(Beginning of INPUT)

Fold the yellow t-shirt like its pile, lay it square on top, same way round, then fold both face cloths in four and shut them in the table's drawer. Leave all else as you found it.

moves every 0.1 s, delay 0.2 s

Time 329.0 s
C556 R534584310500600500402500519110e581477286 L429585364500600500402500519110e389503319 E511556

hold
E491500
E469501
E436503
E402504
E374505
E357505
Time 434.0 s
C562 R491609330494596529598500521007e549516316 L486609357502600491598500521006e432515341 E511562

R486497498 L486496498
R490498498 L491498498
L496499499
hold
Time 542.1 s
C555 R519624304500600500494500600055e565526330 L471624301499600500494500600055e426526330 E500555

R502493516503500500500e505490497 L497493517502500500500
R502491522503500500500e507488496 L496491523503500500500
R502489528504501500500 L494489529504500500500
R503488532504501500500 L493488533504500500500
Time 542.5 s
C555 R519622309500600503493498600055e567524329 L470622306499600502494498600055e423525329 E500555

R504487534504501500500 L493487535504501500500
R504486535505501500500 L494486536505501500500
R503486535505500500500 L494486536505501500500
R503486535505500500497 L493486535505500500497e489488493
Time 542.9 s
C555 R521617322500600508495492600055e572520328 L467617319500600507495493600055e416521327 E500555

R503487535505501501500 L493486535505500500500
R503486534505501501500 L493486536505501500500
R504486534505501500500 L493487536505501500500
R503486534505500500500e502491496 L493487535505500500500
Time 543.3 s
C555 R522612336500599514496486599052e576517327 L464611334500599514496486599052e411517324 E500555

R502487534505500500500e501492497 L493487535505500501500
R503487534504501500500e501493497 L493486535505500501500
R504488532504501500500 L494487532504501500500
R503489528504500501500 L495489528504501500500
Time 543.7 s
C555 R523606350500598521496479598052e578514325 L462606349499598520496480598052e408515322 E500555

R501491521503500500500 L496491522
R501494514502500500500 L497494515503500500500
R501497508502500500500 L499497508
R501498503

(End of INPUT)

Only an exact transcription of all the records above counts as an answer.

Fold the yellow t-shirt like its pile, lay it square on top, same way round, then fold both face cloths in four and shut them in the table's drawer. Leave all else as you found it.

moves every 0.1 s, delay 0.2 s

Time 329.0 s
C556 R534584310500600500402500519110e581477286 L429585364500600500402500519110e389503319 E511556

hold
E491500
E469501
E436503
E402504
E374505
E357505
Time 434.0 s
C562 R491609330494596529598500521007e549516316 L486609357502600491598500521006e432515341 E511562

R486497498 L486496498
R490498498 L491498498
L496499499
hold
Time 542.1 s
C555 R519624304500600500494500600055e565526330 L471624301499600500494500600055e426526330 E500555

R502493516503500500500e505490497 L497493517502500500500
R502491522503500500500e507488496 L496491523503500500500
R502489528504501500500 L494489529504500500500
R503488532504501500500 L493488533504500500500
Time 542.5 s
C555 R519622309500600503493498600055e567524329 L470622306499600502494498600055e423525329 E500555

R504487534504501500500 L493487535504501500500
R504486535505501500500 L494486536505501500500
R503486535505500500500 L494486536505501500500
R503486535505500500497 L493486535505500500497e489488493
Time 542.9 s
C555 R521617322500600508495492600055e572520328 L467617319500600507495493600055e416521327 E500555

R503487535505501501500 L493486535505500500500
R503486534505501501500 L493486536505501500500
R504486534505501500500 L493487536505501500500
R503486534505500500500e502491496 L493487535505500500500
Time 543.3 s
C555 R522612336500599514496486599052e576517327 L464611334500599514496486599052e411517324 E500555

R502487534505500500500e501492497 L493487535505500501500
R503487534504501500500e501493497 L493486535505500501500
R504488532504501500500 L494487532504501500500
R503489528504500501500 L495489528504501500500
Time 543.7 s
C555 R523606350500598521496479598052e578514325 L462606349499598520496480598052e408515322 E500555

R501491521503500500500 L496491522
R501494514502500500500 L497494515503500500500
R501497508502500500500 L499497508
R501498503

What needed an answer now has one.